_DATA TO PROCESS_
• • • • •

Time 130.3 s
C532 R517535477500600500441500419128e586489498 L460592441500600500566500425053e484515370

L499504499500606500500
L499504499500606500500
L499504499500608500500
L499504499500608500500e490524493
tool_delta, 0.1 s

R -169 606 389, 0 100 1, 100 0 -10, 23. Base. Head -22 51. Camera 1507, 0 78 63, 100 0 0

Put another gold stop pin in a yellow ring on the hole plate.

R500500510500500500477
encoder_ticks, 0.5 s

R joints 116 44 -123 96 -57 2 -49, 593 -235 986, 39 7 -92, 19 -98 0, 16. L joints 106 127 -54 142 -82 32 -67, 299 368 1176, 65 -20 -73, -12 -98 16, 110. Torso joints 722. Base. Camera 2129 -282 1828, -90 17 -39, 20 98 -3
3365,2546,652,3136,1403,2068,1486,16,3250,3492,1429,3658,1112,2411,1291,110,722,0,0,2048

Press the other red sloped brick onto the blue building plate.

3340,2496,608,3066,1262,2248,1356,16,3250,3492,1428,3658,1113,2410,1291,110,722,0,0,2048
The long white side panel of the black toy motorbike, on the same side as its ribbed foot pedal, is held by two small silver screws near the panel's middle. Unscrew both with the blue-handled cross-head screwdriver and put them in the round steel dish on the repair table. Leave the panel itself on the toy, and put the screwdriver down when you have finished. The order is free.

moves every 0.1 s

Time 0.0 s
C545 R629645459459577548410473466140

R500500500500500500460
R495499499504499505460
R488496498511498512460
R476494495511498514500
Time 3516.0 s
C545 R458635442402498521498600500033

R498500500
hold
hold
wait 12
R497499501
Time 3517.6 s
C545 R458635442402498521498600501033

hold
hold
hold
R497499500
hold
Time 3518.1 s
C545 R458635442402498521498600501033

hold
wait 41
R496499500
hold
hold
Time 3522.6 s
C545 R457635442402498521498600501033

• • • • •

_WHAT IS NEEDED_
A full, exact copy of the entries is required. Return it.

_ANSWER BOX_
Time 130.3 s
C532 R517535477500600500441500419128e586489498 L460592441500600500566500425053e484515370

L499504499500606500500
L499504499500606500500
L499504499500608500500
L499504499500608500500e490524493
tool_delta, 0.1 s

R -169 606 389, 0 100 1, 100 0 -10, 23. Base. Head -22 51. Camera 1507, 0 78 63, 100 0 0

Put another gold stop pin in a yellow ring on the hole plate.

R500500510500500500477
encoder_ticks, 0.5 s

R joints 116 44 -123 96 -57 2 -49, 593 -235 986, 39 7 -92, 19 -98 0, 16. L joints 106 127 -54 142 -82 32 -67, 299 368 1176, 65 -20 -73, -12 -98 16, 110. Torso joints 722. Base. Camera 2129 -282 1828, -90 17 -39, 20 98 -3
3365,2546,652,3136,1403,2068,1486,16,3250,3492,1429,3658,1112,2411,1291,110,722,0,0,2048

Press the other red sloped brick onto the blue building plate.

3340,2496,608,3066,1262,2248,1356,16,3250,3492,1428,3658,1113,2410,1291,110,722,0,0,2048
The long white side panel of the black toy motorbike, on the same side as its ribbed foot pedal, is held by two small silver screws near the panel's middle. Unscrew both with the blue-handled cross-head screwdriver and put them in the round steel dish on the repair table. Leave the panel itself on the toy, and put the screwdriver down when you have finished. The order is free.

moves every 0.1 s

Time 0.0 s
C545 R629645459459577548410473466140

R500500500500500500460
R495499499504499505460
R488496498511498512460
R476494495511498514500
Time 3516.0 s
C545 R458635442402498521498600500033

R498500500
hold
hold
wait 12
R497499501
Time 3517.6 s
C545 R458635442402498521498600501033

hold
hold
hold
R497499500
hold
Time 3518.1 s
C545 R458635442402498521498600501033

hold
wait 41
R496499500
hold
hold
Time 3522.6 s
C545 R457635442402498521498600501033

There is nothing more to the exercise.